Looking back in the history of the past twenty years, there are several times we could attribute his comment to; the late nineties, the 2001 recession and even today. It was actually written 19 years ago.
I find it very interesting to see certain events that will most certainly be the subject of historical textbooks (or whatever they’re using then) play out in real time. The transformation is one of those events and we’ve had warning about it for several decades.
Like the Industrial revolution of the nineteenth century that led to a time period of manufacturing dominance, another commercial revolution is taking place. This is the information revolution and like any great change, it’s facing significant resistance.
In the past two and a half decades, this shift has taken us from the older industrial model to a new economic paradigm, where knowledge, innovation, and creativity are key. At the cutting edge of this shift is the creative sector of the economy: science and technology, art and design, culture and entertainment, and the knowledge-based professions.

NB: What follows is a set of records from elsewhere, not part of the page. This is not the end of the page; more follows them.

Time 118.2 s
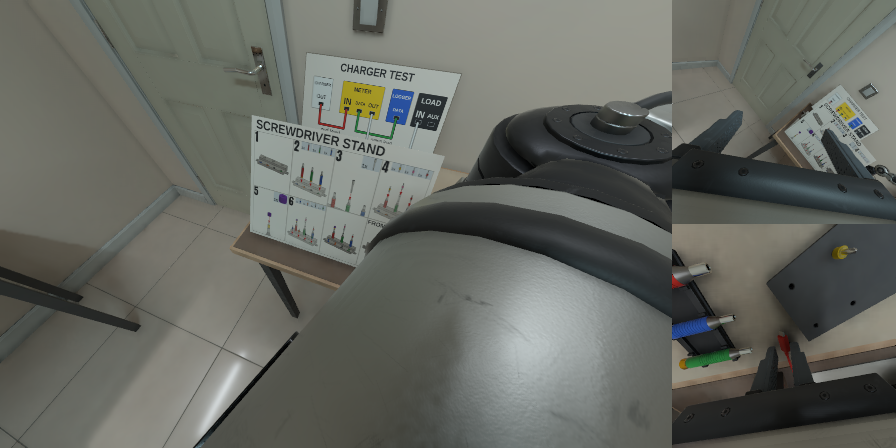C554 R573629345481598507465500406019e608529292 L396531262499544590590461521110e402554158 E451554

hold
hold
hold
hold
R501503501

This economic shift is creating a new type of employee; one that is educated, adaptable and more and more temporary. By temporary, I mean a worker who may be in a position with a particular company for six months to two years. While staying in the same industry, they may find the signer of their paycheck could come from three, four even five different employers in a ten-year period.
We call these types of employees temporary, but wouldn’t dynamic, flexible and adaptable also be accurate descriptions? Welcome to the 21st century of business where extreme competition leads to extreme solutions.
In the past, temporary employee created an image of a secretary, labor or food service worker. In today’s economy temporary means contract or consultant and almost every industry employs such people for jobs as varied as information technology, medical and direct sales.
Historically, seasonal jobs seemed to create more temporary workers. In today’s economy with technology driving innovative new products and services in shorter and shorter business cycles, specialized direct sales companies can manage various sales sources with an expertise that is mercenary in nature. It’s also highly effective.
Consider MarketStar, a world-wide sales and marketing specialist that employs thousands of flexible employees in its direct sales force. Due to the dynamic nature of their employment, its not surprising MarketStar’s clients occupy the consumer electronics space where product life cycles are short and competition is fierce.
Their client list reads like a who’s who of amazing technology:
Research in Motion (RIM)
LG and HP
Those are just a few of the companies utilizing an outsourced (specialized) sales force through MarketStar. The beauty of using business process outsourcing (BPO) is it’s seamless. With proper sales training, the end customer will never know their salesperson wasn’t a permanent company employee no matter what the sales channel was: direct, value added reseller (VAR) or retail.
Of course, a successful sales outsourcing company has to manage its clients and its employees. By providing up to date training, benefits, flexible schedules and the stability of a large company, MarketStar is able to attract the best and the brightest as its direct sales reps.
MarketStar is just one example of a business that is miles ahead of its competitors by offering talented and motivated staff in America’s new economy.